The /BTC.COM/ tag indicates this block was probably mined by BTC.com. There is no requirement to do this, and indeed since any miner is free to insert any data up to 100 bytes in length in a block they mined, they could easily tag the block with the name of another mining pool if they wished. It is therefore important not to rely solely on the tag as a source of truth. A mining pool may want to try to obfuscate the amount of network hash power they control by tagging blocks with different names and thus appearing as multiple entities when they are really one and the same entity.

Hexadecimal (left) coinbase strings and the decoded UTF-8 equivalent (right) showing miner tags in red.

Address labelling

We already have a pipeline for labelling exchange addresses, which also includes conducting transactions with exchanges to track on-chain movements of funds. When we label an address as belonging to an entity we mean:

that entity alone controls the private key for that address

When you send bitcoin to an exchange for instance, you usually have a unique deposit address, however, once you deposit that bitcoin you no longer have custody of it. The exchange is free to distribute and store your funds anywhere within their wallet infrastructure.

Mining pools may have many participants who contribute their hashpower to the pool. In return for doing so the mining pool pays them a proportion of the bitcoin they received from successfully mined blocks. The participants reward addresses are not controlled by the mining pool - the participants are free to switch their hash capacity to another pool at any time and can use the same reward address to receive their share of the mining rewards from multiple pools. A mining pool with potentially thousands of users can easily operate with relatively few addresses if necessary.
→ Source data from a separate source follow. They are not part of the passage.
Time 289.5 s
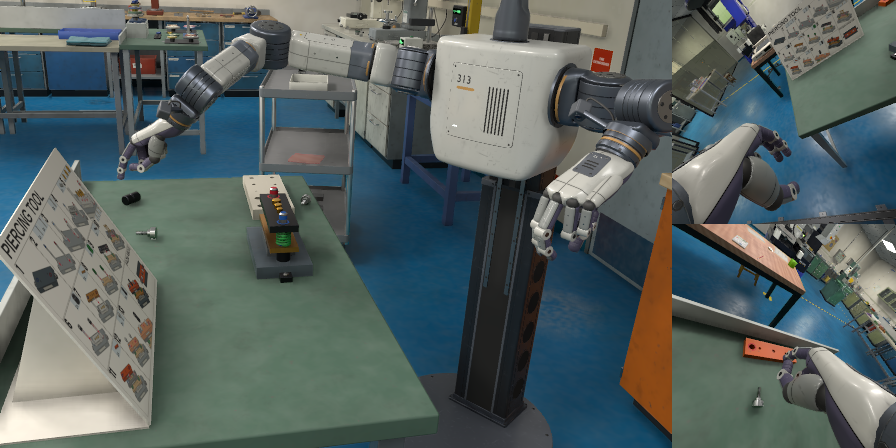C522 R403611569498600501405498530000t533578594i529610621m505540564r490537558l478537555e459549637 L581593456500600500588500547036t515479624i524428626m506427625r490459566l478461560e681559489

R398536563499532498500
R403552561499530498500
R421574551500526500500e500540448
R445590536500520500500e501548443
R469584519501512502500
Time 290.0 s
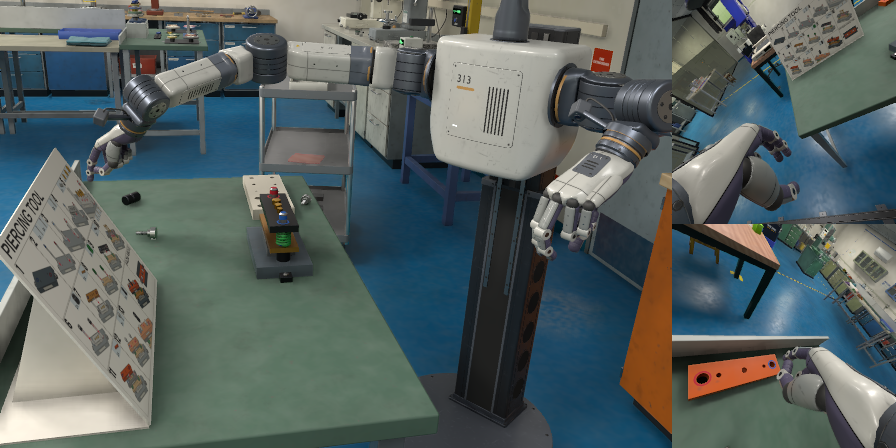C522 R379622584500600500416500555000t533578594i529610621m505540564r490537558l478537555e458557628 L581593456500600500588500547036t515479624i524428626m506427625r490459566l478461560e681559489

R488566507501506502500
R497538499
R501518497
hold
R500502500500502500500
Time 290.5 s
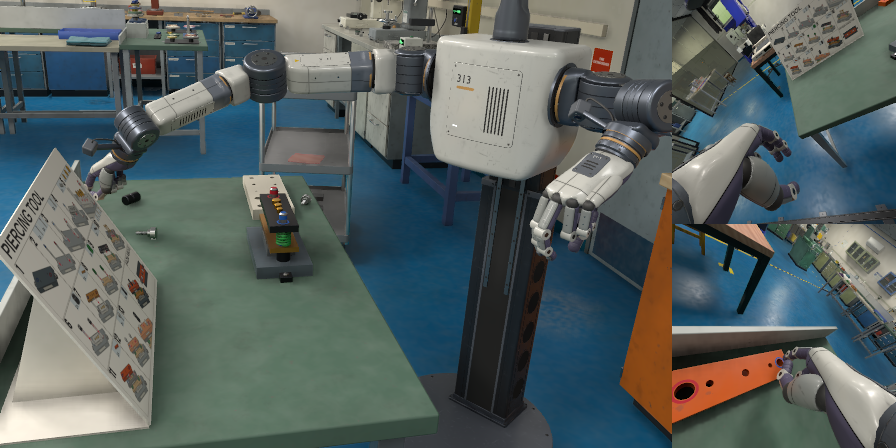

This is of course a simplification - there are multiple models that different mining pools use to pay rewards to their participants. For our pipelines one of the assumptions we do make (following Romiti et al) is that for blocks where a single address is used to claim the block reward, this address must belong to the mining pool - otherwise the mining pool is giving up custody of its revenue stream. In those blocks we can use the coinbase tag to extract the probable miner name and then the give the address that label. A downstream process is to then back-check what other addresses that labelled address has ever spent with. Using the common-input ownership heuristic, if it clusters exclusively with labelled addresses of the same entity, then we have more certainty that this address is controlled by the same entity.

In the two transactions above, assuming the common-input ownership heuristic holds, then public-key hashes (pkh) A, B, C and E must all be controlled by the same entity.
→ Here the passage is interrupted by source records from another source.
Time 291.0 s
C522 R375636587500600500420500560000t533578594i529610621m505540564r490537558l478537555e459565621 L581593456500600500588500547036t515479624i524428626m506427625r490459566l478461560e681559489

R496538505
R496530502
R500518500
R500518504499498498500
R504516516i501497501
One of the problems we faced when doing this kind of checking, is that at least one major mining pool has participated in a so called CoinJoin transaction in its history, which breaks the assumption of common spend. A way to get around this is to identify probable CoinJoin transactions and then exclude these transactions when looking at the relatedness of private keys.

Metrics

At the time of writing there are almost 276k distinct addresses that have ever received coinbase rewards. After applying our labelling algorithms and meticulously QA'ing our metrics for every miner we were able to label just over 148k miner addresses across the whole history of the bitcoin block chain. Of these 148k labelled addresses only 6.3k have ever received a coinbase reward. The other addresses are used by miners for other purposes, such as internal routing and change wallets to facilitate payments to mining pool participants.
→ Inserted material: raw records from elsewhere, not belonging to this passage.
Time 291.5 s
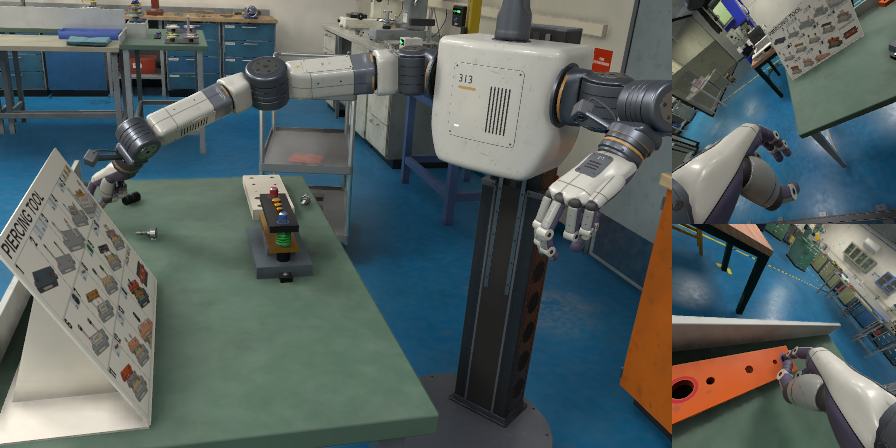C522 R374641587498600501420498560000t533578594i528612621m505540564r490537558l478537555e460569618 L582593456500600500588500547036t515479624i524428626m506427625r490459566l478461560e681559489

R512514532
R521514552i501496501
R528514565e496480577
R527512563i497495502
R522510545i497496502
Of the 276k addresses that ever received coinbase rewards, 270k are unlabelled, and of these, 225k addresses (81.5% of the total) were only ever used once. Of the 6.3K labelled addresses that received block rewards, just 517 addresses received block rewards on more than 1 occasion (0.2% of the total). However, these 517 addresses are responsible for receiving a vast proportion of the block rewards in recent years.

The top 10 most re-used addresses for receiving block rewards all belonged to known entities (some of which are now defunct) and were used for more than 10,000 separate block rewards each, shown in the table below:

Rank Times used Address Miner
1 51,362 1KFHE7w8BhaENAswwryaoccDb6qcT6DbYY f2pool
2 26,204 14cZMQk89mRYQkDEj8Rn25AnGoBi5H6uer btcguild
3 23,083 1CjPR7Z5ZSyWk6WtXvSFgkptmpoi4UM9BC ghash-io
4 19,733 1CK6KHY6MHgYvmRQ4PAafKYDrg1ejbH1cE slushpool
5 16,858 152f1muMCNa7goXYhYAQC61hxEgGacmncB btcc
6 16,387 18cBEMRxXHqzWWCxZNtU91F5sbUNKhL5PX viabtc
7 13,749 1Hz96kJKF2HLPGY15JWLB5m9qGNxvt8tHJ btc-top
8 13,391 bc1qjl8uwezzlech723lpnyuza0h2cdkvxvh54v3dn btc-com
9 13,296 1Nh7uHdvY6fNwtQtM1G5EZAFPLC33B59rB antpool
10 10,339 18d3HV2bm94UyY4a9DrPfoZ17sXuiDQq2B eligius

This table is not a proxy for number of blocks mined except in the case of F2Pool where 1KFHE7w8BhaENAswwryaoccDb6qcT6DbYY appears to be the only address used by F2Pool to receive block rewards. Other miners use multiple addresses. We are now tracking over 100 different mining entities. We obtained the most addresses for BTC China (BTCC), HaoBTC (Bixin), Poolin and Slushpool.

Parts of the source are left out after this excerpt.